Холодильник радушно предложил половинку батона, два сырых яйца и небольшой кусок телячьей колбасы.

– Извини, брат, только магазинные субпродукты… – на небольшом, плоском блюдечке, мужчина вынес в коридор мелко порезанную колбаску.

Подкидыш жадно набросился на еду. Вечером, вернувшись с работы, Леонид Борисович застал такую картину – на коврике, у входной двери, свернувшись клубочком сладко спал всё тот же котёнок, рядом стояло пустое блюдечко. Пришлось взять его домой и дать имя Васька. Какой только колбасой, какими только отборными сосисками и деликатесами из зоомагазина, не потчевал хозяин, кот упрямо предпочитал только «Телячью»! Правда, через полгода оказалось, что Васька совсем не Васька, а особь женского пола.
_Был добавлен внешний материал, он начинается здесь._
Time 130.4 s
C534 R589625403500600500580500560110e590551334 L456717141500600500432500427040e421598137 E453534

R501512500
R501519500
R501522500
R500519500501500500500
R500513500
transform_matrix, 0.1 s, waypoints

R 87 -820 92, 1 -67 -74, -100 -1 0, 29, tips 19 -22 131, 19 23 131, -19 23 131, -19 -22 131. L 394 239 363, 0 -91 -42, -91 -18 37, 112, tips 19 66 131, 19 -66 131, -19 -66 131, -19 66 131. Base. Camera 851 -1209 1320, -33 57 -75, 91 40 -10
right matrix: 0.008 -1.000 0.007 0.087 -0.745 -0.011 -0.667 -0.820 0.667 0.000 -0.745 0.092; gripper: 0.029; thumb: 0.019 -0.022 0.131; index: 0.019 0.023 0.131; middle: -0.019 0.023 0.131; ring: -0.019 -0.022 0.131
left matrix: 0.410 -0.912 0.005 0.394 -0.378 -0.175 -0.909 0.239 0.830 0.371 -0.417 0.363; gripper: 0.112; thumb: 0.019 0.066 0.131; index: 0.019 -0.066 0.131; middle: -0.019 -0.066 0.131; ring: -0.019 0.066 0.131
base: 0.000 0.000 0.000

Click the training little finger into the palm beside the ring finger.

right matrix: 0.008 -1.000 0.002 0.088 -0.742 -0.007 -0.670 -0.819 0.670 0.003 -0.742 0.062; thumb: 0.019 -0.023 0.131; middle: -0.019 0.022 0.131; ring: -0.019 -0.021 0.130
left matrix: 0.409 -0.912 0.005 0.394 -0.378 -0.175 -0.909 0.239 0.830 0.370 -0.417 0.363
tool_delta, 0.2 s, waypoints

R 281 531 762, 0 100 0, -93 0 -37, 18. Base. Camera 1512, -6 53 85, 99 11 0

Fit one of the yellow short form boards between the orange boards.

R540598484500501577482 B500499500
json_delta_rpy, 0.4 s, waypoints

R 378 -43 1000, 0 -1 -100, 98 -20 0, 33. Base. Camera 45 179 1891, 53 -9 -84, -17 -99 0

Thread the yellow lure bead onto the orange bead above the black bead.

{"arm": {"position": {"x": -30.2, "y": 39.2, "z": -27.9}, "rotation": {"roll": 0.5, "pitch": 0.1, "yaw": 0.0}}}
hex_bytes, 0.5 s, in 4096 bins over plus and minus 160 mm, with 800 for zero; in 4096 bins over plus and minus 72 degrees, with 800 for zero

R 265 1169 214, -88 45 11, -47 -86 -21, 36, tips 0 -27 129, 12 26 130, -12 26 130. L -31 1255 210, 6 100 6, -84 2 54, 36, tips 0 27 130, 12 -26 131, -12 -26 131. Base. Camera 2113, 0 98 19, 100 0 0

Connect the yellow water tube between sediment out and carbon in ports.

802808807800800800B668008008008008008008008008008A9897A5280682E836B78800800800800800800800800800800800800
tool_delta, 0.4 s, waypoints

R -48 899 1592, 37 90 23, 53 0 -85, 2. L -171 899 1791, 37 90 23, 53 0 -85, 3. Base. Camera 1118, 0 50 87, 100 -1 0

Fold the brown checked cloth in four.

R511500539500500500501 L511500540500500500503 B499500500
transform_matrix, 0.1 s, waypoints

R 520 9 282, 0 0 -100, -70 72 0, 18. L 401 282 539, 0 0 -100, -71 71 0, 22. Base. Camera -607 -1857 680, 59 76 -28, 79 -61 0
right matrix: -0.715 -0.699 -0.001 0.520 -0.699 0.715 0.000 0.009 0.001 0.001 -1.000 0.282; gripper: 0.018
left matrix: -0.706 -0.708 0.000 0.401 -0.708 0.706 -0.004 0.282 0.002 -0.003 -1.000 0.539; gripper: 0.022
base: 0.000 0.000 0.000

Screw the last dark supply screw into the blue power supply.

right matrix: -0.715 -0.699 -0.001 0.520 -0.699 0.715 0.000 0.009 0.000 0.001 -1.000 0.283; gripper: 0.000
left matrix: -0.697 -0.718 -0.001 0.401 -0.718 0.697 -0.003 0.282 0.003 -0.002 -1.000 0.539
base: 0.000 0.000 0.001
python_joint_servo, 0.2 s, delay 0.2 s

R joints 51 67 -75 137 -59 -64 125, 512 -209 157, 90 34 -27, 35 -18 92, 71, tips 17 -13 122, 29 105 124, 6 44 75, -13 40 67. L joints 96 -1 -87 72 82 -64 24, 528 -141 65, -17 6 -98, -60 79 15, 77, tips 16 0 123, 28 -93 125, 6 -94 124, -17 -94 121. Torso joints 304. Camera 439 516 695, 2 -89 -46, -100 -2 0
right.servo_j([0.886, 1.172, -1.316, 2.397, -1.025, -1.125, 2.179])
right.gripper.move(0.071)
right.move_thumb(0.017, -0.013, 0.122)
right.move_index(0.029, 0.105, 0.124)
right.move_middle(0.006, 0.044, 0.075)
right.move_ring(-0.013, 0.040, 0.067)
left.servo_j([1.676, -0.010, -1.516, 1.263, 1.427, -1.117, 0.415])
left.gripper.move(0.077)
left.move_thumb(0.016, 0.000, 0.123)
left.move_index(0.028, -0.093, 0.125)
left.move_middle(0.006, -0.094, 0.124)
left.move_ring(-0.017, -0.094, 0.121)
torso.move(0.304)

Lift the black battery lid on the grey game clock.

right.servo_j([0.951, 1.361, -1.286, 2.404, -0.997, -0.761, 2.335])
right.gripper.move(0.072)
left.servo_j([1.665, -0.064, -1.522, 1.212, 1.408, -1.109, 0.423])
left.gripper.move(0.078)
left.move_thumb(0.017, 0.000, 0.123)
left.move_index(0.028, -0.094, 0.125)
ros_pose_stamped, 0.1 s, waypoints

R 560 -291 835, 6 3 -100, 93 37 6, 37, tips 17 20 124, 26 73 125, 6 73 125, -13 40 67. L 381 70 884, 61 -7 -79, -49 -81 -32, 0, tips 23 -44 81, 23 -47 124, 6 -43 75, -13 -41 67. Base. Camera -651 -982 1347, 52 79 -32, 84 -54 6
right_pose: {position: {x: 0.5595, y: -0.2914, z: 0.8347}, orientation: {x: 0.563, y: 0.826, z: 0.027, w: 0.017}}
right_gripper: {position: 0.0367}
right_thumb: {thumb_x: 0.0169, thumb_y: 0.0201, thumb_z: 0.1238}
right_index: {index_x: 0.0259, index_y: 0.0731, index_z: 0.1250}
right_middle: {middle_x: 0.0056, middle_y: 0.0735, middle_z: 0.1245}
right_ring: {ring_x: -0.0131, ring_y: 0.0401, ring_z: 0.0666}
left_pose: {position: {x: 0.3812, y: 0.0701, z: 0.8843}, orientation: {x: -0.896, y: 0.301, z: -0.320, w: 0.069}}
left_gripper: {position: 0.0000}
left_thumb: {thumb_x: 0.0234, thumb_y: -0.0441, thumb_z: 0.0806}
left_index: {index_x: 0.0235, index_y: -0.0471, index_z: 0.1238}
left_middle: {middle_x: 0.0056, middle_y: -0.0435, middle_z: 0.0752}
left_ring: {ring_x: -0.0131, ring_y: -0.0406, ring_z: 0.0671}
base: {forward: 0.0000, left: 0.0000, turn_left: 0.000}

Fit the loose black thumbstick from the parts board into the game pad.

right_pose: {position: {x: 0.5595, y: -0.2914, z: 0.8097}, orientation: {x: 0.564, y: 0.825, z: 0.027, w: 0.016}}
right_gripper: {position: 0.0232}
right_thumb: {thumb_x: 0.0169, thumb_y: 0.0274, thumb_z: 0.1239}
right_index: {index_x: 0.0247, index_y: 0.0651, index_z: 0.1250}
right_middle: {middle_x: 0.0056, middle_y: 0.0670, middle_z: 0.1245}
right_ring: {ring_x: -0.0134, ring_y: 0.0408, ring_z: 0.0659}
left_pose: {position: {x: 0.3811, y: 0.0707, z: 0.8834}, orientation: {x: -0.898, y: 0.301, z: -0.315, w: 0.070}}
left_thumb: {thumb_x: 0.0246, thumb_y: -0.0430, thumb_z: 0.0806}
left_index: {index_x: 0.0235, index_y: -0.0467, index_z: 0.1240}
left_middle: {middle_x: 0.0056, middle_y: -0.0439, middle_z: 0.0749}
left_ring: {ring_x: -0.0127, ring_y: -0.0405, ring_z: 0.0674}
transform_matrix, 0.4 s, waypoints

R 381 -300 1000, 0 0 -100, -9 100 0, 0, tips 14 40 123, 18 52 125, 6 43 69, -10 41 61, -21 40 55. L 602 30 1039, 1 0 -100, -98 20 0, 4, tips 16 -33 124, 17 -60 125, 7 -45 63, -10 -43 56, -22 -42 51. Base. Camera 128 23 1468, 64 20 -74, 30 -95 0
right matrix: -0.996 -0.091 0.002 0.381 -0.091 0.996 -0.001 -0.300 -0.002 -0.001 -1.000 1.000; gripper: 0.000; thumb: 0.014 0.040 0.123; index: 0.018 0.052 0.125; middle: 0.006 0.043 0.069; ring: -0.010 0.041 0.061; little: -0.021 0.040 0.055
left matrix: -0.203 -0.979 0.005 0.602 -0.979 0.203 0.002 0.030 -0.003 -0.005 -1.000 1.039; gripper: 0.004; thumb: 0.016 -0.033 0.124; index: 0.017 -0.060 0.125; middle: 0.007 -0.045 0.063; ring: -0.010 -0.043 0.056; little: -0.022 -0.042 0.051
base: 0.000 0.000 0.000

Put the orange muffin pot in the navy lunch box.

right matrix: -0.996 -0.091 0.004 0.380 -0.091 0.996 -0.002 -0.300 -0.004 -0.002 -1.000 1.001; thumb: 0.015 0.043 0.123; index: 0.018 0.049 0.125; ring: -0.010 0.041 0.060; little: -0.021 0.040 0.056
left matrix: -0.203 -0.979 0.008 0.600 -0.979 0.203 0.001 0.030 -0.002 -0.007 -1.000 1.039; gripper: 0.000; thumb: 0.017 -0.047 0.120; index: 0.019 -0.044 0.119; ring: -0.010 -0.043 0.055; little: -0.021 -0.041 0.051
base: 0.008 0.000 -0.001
– Вот так сюрприз, – удивился доктор, заметив на ковре небольшие пятнышки крови, – да ты никак, дама?!

Животное внимательно и удивлённо посмотрело в глаза, как бы говоря: «А я устала намекать тебе об этом!»

– Быть тебе Маруськой!

Маруська разбавляла его холостяцкие будни. С женой, он развёлся в сорок пять лет, и с тех пор жил один. Единственная дочка Анютка, покинула страну и переехала на ПМЖ в Америку, общались только по скайпу. А с Маруськой можно было разговаривать ЗДЕСЬ и СЕЙЧАС, вживую. Кошкой она была очень умной и тонко чувствующей настроение хозяина. Если он приходил уставший, ложилась ему на грудь и ласково мурлыкала, как будто пела песню на каком – то своём языке. Через полчаса, усталость, как рукой снимало.

Если поднималось давление и болела голова, Маруська укладывалась на подушку, рядом с Леонидом Борисовичем, и начинала вылизывать своим шершавым языком, его лоб и щёки.